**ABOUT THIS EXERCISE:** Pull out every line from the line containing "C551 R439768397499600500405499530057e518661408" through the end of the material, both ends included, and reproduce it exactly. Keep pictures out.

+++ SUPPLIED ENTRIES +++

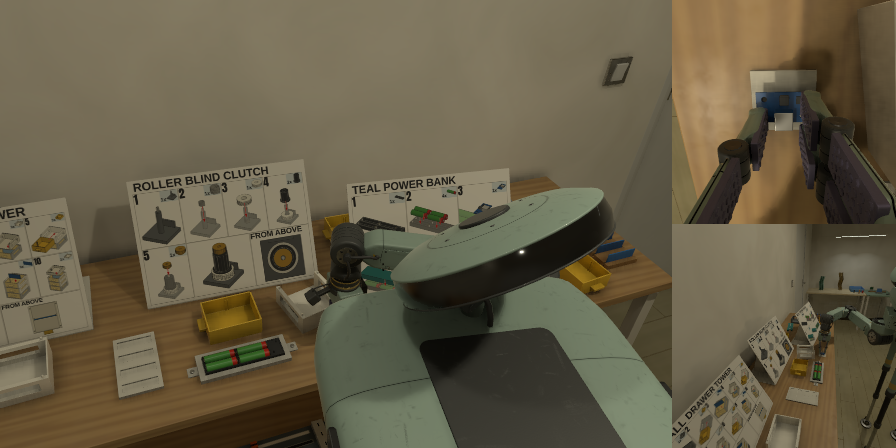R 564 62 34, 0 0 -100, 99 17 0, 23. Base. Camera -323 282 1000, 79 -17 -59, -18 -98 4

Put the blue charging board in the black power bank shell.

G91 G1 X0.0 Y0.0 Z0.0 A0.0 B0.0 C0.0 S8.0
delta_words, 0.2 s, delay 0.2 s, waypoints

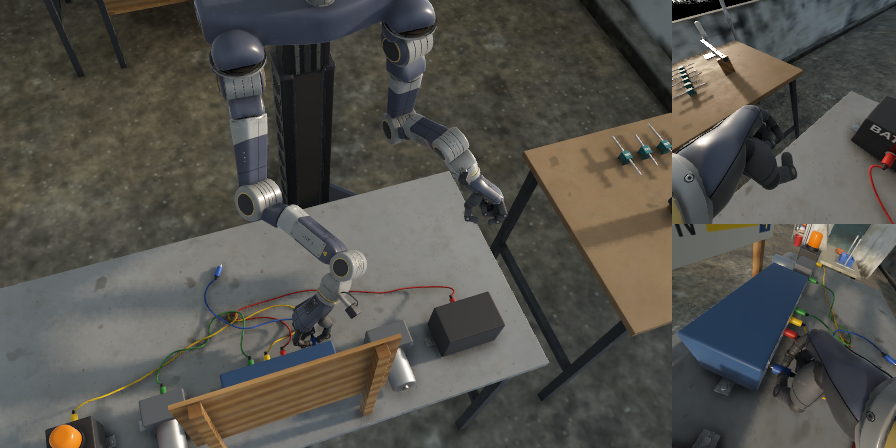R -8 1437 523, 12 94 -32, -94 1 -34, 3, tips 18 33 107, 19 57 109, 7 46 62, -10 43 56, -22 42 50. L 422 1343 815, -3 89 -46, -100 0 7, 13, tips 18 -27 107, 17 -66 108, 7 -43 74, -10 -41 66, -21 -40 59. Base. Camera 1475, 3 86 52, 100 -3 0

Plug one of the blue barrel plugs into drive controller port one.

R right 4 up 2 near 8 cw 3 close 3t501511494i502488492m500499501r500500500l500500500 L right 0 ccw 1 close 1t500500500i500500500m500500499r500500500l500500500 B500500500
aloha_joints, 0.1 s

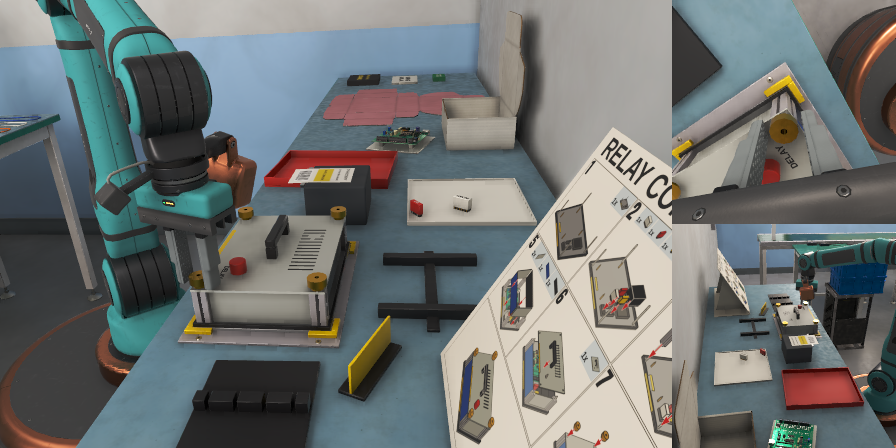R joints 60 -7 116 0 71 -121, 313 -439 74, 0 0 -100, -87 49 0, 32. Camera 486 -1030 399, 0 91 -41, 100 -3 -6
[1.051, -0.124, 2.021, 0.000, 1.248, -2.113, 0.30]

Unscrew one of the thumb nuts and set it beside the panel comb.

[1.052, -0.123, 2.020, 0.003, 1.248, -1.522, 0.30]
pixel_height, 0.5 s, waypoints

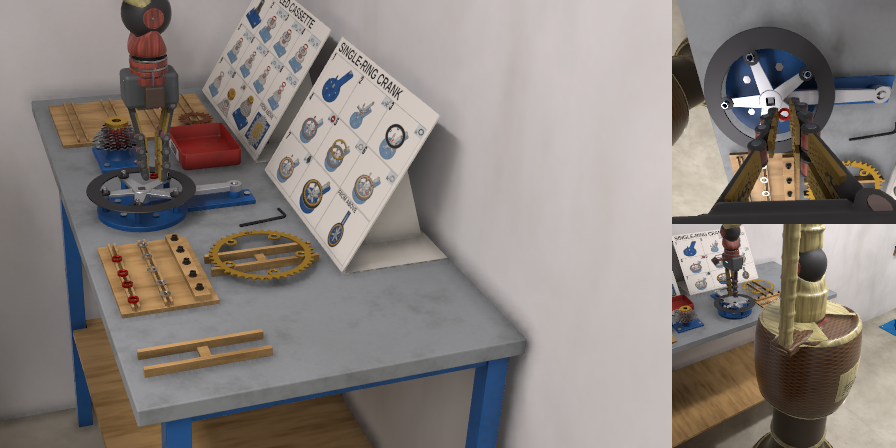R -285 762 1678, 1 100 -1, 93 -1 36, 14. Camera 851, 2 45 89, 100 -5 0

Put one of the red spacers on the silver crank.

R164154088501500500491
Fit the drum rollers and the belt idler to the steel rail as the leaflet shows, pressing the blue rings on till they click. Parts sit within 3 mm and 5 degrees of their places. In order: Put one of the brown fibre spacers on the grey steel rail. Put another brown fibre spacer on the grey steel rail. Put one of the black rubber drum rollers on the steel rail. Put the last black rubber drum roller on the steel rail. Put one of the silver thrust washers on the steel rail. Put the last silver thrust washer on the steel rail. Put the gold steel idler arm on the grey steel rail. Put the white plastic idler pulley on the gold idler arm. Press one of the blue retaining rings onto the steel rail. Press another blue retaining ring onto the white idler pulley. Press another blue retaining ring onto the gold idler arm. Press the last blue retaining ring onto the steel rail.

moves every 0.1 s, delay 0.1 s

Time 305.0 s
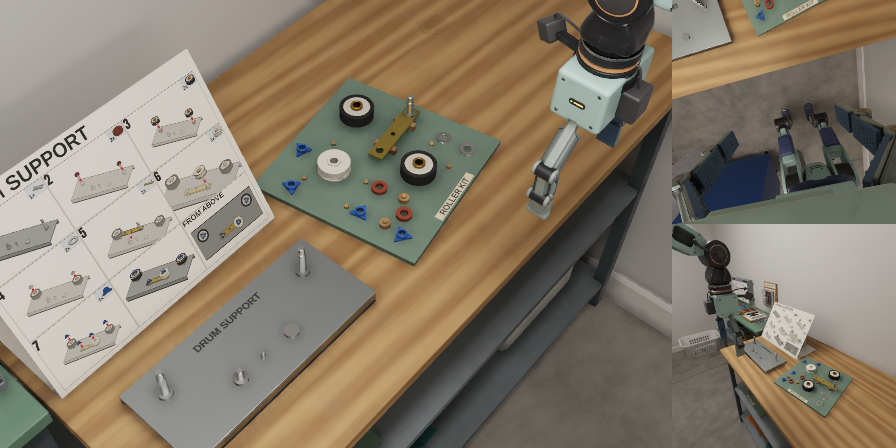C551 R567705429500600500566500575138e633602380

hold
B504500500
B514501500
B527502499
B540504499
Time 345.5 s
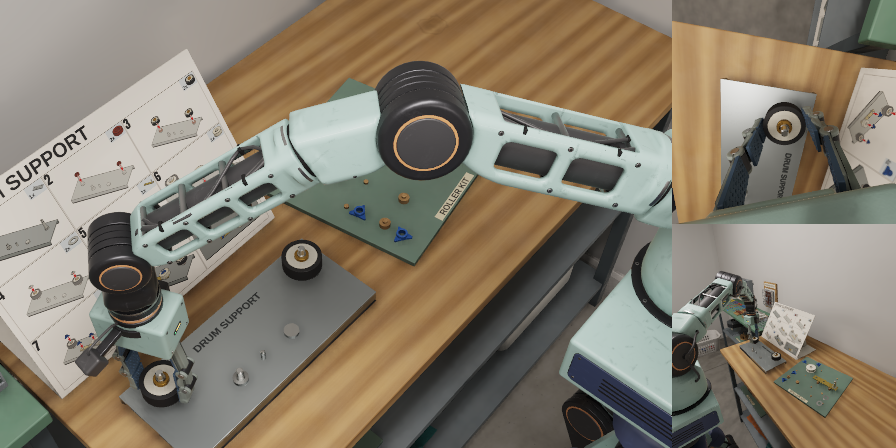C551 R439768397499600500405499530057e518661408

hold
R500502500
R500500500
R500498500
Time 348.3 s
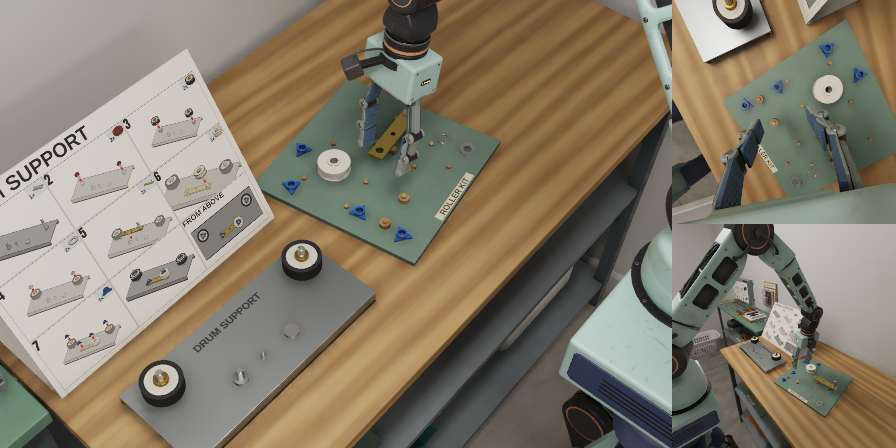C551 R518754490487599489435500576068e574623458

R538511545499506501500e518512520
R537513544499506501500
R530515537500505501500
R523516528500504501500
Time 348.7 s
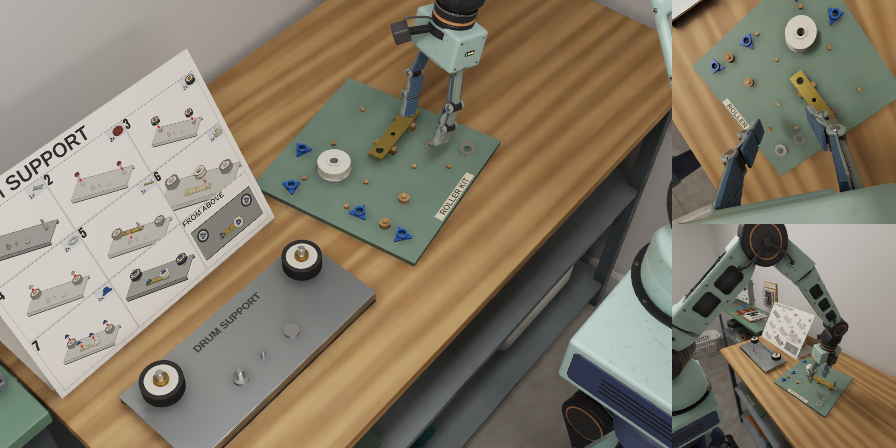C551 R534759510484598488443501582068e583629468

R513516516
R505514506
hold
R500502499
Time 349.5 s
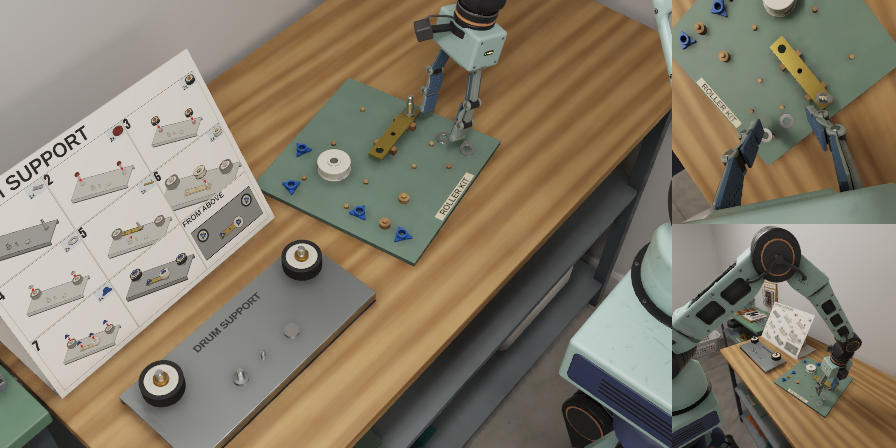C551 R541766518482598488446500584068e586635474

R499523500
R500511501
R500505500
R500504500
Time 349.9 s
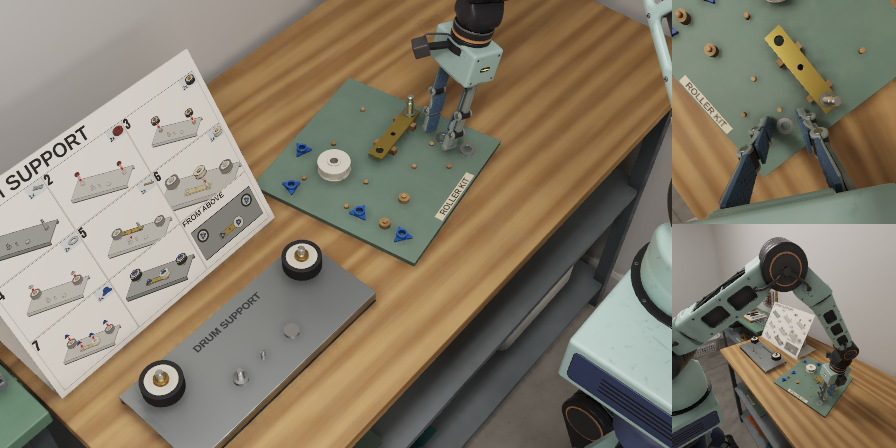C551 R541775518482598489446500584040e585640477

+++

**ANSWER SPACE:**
C551 R439768397499600500405499530057e518661408

hold
R500502500
R500500500
R500498500
Time 348.3 s
C551 R518754490487599489435500576068e574623458

R538511545499506501500e518512520
R537513544499506501500
R530515537500505501500
R523516528500504501500
Time 348.7 s
C551 R534759510484598488443501582068e583629468

R513516516
R505514506
hold
R500502499
Time 349.5 s
C551 R541766518482598488446500584068e586635474

R499523500
R500511501
R500505500
R500504500
Time 349.9 s
C551 R541775518482598489446500584040e585640477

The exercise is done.